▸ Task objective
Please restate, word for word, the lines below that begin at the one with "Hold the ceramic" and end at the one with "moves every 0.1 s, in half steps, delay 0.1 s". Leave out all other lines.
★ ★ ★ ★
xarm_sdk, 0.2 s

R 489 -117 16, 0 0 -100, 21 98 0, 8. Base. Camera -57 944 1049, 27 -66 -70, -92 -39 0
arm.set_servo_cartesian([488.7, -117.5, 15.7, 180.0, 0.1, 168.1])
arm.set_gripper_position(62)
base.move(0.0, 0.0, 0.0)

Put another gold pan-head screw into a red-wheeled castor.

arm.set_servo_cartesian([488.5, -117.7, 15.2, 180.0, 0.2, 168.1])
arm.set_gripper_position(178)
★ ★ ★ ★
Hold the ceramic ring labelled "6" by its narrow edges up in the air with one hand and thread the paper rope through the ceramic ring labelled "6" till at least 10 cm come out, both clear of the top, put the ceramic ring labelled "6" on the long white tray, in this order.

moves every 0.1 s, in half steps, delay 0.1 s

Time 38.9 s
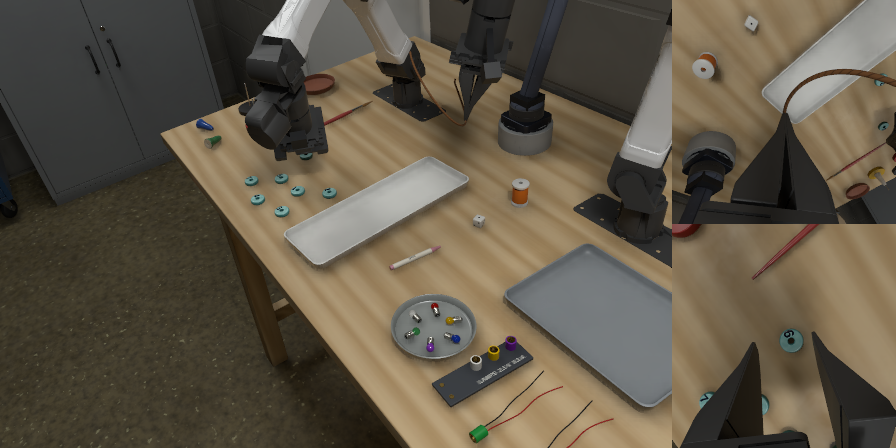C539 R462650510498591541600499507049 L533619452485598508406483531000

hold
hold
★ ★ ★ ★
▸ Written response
Hold the ceramic ring labelled "6" by its narrow edges up in the air with one hand and thread the paper rope through the ceramic ring labelled "6" till at least 10 cm come out, both clear of the top, put the ceramic ring labelled "6" on the long white tray, in this order.

moves every 0.1 s, in half steps, delay 0.1 s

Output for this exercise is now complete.